Ce projet, qui fait partie de la famille des systèmes d'exploitation Unix libre dérivés de BSD 4.4, se présente comme un système d'exploitation orienté sécurité. Cette volonté d'être sécurisé passe par le développement et la mise en place d'un certain nombre de fonctionnalités et de mécanismes de sécurité, mais également par l'abandon de fonctionnalités "insecure" :
- amélioration et augmentation de l'utilisation de la génération de nombres aléatoires (PID, thread, allocation mémoire, ...),
- amélioration des mécanismes de protection des données en mémoire ("W^X" : une page mémoire peut être accessible ou en écriture, ou en exécution, mais pas les 2 simultanément, "PIE" : les programmes sont compilés avec randomisation de la position de l'exécutable en mémoire, "stack protector Canary" : placement d'un entier randomisé - le canari - en mémoire derrière la pile pour se protéger des débordements mémoires),
- remplacement d'OpenSSL (récemment mis en lumière pour ces nombreuses vulnérabilités) par LibreSSL,
- meilleure gestion des privilèges (réduction, séparation),
- développement d'une nouvelle API LibTLS,
- abandon de Kerberos (vulnérable et difficile à maintenir).

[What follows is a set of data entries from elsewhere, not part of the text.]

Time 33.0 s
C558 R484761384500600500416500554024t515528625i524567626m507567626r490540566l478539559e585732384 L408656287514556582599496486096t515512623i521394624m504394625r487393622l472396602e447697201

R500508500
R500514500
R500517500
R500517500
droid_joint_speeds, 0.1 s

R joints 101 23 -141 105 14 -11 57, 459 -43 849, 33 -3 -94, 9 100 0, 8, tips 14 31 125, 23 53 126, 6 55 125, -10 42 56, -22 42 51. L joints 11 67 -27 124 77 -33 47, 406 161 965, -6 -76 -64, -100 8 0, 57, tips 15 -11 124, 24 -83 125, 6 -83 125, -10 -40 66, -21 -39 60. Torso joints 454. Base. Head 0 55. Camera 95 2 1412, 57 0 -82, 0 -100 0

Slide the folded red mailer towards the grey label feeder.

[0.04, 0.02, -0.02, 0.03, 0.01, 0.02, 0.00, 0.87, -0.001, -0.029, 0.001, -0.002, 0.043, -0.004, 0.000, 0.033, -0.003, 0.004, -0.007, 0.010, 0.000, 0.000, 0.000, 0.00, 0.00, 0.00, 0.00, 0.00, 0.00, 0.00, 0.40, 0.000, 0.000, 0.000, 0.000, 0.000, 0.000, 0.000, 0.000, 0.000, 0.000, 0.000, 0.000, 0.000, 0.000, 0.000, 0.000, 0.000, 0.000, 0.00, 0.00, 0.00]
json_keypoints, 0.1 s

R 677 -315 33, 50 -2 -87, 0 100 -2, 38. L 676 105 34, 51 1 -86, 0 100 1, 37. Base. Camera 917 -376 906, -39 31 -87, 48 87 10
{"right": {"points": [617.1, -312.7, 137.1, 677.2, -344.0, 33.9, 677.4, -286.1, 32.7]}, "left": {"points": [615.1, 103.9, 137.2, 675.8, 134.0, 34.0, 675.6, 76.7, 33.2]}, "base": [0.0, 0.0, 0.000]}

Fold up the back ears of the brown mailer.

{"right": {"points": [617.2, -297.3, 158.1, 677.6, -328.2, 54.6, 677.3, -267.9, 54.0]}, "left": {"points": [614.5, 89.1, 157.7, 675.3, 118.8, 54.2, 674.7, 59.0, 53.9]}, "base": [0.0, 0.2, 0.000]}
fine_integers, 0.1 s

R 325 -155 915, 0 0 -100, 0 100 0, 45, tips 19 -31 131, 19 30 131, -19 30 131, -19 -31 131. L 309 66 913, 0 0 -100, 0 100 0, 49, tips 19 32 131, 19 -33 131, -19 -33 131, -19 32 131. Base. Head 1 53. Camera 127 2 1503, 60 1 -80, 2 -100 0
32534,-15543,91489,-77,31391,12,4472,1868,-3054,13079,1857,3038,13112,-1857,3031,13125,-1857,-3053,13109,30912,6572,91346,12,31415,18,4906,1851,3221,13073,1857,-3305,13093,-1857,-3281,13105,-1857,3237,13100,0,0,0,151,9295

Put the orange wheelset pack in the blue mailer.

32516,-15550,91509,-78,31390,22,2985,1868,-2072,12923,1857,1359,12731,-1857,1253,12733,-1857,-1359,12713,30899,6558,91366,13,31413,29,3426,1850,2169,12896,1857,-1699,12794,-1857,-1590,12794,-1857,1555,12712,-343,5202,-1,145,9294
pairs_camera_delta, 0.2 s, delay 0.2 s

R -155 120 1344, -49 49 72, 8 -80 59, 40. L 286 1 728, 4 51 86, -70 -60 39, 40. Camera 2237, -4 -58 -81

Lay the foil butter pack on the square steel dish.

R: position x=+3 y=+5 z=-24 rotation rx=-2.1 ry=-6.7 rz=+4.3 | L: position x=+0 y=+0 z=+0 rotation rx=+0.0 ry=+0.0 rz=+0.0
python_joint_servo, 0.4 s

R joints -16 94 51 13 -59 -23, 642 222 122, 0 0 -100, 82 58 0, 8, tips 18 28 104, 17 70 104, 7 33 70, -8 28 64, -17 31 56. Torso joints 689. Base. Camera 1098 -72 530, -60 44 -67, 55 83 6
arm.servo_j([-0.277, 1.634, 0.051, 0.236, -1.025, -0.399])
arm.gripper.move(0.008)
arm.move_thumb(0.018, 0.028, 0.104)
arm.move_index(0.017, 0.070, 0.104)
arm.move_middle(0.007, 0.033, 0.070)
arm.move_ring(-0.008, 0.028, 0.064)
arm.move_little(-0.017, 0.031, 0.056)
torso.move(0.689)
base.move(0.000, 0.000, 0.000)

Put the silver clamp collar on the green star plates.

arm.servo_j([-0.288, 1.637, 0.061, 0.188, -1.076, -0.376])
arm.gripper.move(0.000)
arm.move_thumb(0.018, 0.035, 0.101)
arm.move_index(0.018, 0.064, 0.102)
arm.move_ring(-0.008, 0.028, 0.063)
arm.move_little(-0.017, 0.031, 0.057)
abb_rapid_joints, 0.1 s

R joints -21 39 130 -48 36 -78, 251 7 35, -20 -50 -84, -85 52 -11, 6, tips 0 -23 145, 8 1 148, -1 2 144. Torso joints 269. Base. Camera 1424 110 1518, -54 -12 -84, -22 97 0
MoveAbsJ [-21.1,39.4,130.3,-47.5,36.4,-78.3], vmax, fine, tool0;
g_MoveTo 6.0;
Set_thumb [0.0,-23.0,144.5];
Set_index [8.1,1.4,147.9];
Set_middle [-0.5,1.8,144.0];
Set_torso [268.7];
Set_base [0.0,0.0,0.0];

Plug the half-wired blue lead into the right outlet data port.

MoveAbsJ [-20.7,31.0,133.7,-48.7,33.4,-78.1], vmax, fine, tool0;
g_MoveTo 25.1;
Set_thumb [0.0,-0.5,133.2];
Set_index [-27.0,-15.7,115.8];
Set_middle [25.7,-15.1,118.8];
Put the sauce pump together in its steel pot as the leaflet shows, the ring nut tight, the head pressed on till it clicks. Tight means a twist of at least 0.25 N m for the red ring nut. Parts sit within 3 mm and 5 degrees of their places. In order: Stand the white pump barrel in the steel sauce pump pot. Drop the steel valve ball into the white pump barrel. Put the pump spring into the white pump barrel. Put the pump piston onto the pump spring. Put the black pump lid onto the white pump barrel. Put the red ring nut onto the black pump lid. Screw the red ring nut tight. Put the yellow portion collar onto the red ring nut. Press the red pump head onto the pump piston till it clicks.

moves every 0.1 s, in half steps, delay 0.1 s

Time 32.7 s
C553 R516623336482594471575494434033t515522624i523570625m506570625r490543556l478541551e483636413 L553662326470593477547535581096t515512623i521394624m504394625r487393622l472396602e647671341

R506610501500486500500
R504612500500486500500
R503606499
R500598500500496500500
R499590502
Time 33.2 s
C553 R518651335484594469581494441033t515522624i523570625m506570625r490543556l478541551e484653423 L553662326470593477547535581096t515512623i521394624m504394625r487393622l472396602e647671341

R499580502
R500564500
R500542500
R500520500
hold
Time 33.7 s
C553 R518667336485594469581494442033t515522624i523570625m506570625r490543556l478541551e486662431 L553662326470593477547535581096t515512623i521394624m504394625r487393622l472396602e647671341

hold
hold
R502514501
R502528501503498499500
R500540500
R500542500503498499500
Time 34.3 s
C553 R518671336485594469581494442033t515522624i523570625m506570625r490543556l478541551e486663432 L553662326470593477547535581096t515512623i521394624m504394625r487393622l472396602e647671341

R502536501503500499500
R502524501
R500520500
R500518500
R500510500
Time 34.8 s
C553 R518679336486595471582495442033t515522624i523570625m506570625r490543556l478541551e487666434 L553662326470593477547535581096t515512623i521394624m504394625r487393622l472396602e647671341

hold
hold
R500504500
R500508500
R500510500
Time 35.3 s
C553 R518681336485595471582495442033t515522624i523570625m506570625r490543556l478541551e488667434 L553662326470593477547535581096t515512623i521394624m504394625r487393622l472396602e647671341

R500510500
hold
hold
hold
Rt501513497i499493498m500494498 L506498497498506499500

L'orateur termine son exposé par un bilan basé sur :
- les nombreuses améliorations et corrections d'anomalie de la nouvelle version parue au mois de novembre 2014 : OpenBSD v5.6,
- de nombreux problèmes encore en attente (notamment le remplacement de Kerberos ou une reprise de celui-ci ?).
Des liens:
http://www.openbsd-france.org/
http://www.openbsd.org/papers/
Conclusion
Cette journée de conférence a pour vocation de réunir étudiants, universitaires et industriels sur le sujet de la sécurité informatique. 150 personnes étaient présentes cette année, ce qui constitue une bonne réussite. Nous ne pouvons donc qu’espérer que l’événement se pérennise et qu’il ait lieu chaque année.